12 sujets de recherche heureux

À l’issue de l’expérience, dont les résultats seront publiés sous peu dans l’American Journal of Physical Medicine and Rehabilitation, les 12 sujets de recherche ont été très satisfaits de leur traitement. Le succès du traitement a même été évident aux yeux de leurs proches. «Plusieurs nous ont rapporté que les personnes traitées marchaient plus droit, plus rapidement; elles ont acquis une meilleure coordination des mouvements.»

Pas question de jouer au volley-ball en sortant de l’hôpital. Mais il faut comprendre que la marche est un exercice complexe pour les bipèdes que nous sommes. Elle résulte d’un travail concerté entre le cortex moteur de l’encéphale, la moelle épinière, les muscles et les articulations. Or, la séquelle la plus fréquente des AVC graves est un déficit moteur ou une paralysie d’un côté du corps (hémiplégie). L’équilibre et la coordination, notamment, font l’objet de séances de rééducation, qui peuvent s’étendre sur plusieurs mois. L’appareil permet d’améliorer à la fois la force et la coordination.

La beauté du dynamomètre mis au point à l’IRM est qu’il peut être utilisé de façon complémentaire au traitement déjà offert. «Un patient nous a dit que sa conjointe devait l’attendre tous les 10 pas au centre commercial. Après avoir participé à l’expérience, c’est lui qui l’attendait!»
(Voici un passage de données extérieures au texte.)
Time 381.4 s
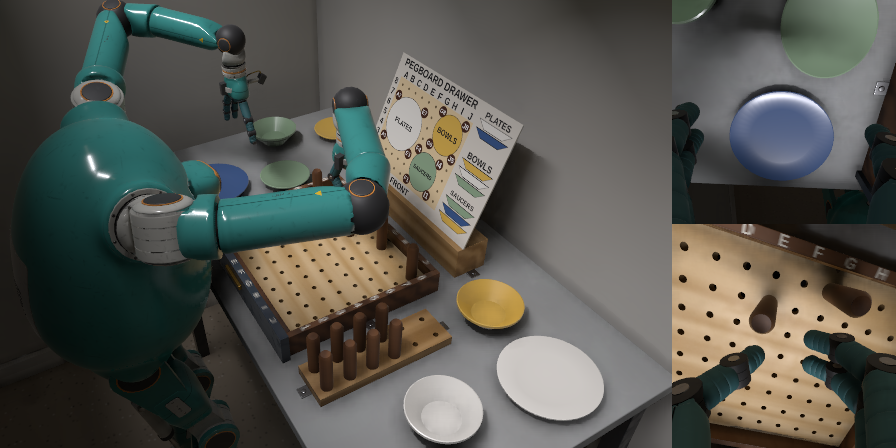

Les membres supérieurs: un autre défi

Les succès obtenus par Daniel Bourbonnais permettent d’envisager une meilleure réadaptation pour les quelque 80 patients admis chaque année à l’Institut. Mais le défi reste entier en ce qui concerne les membres supérieurs. «Paradoxalement, dit le chercheur, il est plus difficile d’obtenir de bons résultats à long terme avec les bras, car les mouvements sont plus complexes et d’autres facteurs entrent en ligne de compte.»
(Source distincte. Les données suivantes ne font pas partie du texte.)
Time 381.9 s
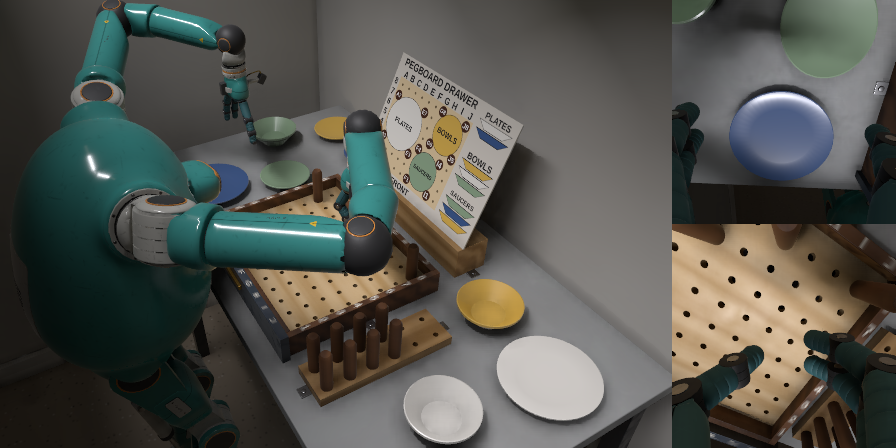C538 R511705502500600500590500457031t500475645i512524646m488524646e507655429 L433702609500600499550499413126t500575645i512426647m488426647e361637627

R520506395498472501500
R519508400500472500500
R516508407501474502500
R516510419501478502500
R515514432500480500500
Un muscle doit être utilisé pour être efficace. Après que les muscles des jambes et des cuisses auront été entraînés, le patient marchera quotidiennement dans les semaines qui suivront, ce qui permettra de conserver les acquis. Mais pour les membres supérieurs, dont les muscles sont beaucoup moins sollicités hors du cadre bien défini de l’expérience, c’est plus difficile.
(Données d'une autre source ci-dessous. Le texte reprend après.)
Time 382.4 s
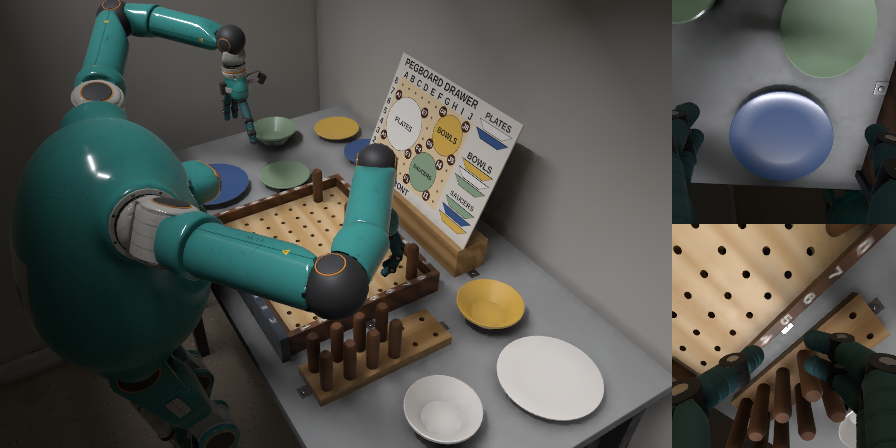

La mise au point de l’appareil résulte d’un travail concerté entre Daniel Bourbonnais, professeur d’ergothérapie à l’École de réadaptation de la Faculté de médecine, et deux spécialistes en informatique et électronique: Michel Goyette, ingénieur biomédical, et Daniel Marineau, technicien en électronique à l’Institut de réadaptation de Montréal. La recherche a été financée par les Instituts de recherche en santé du Canada.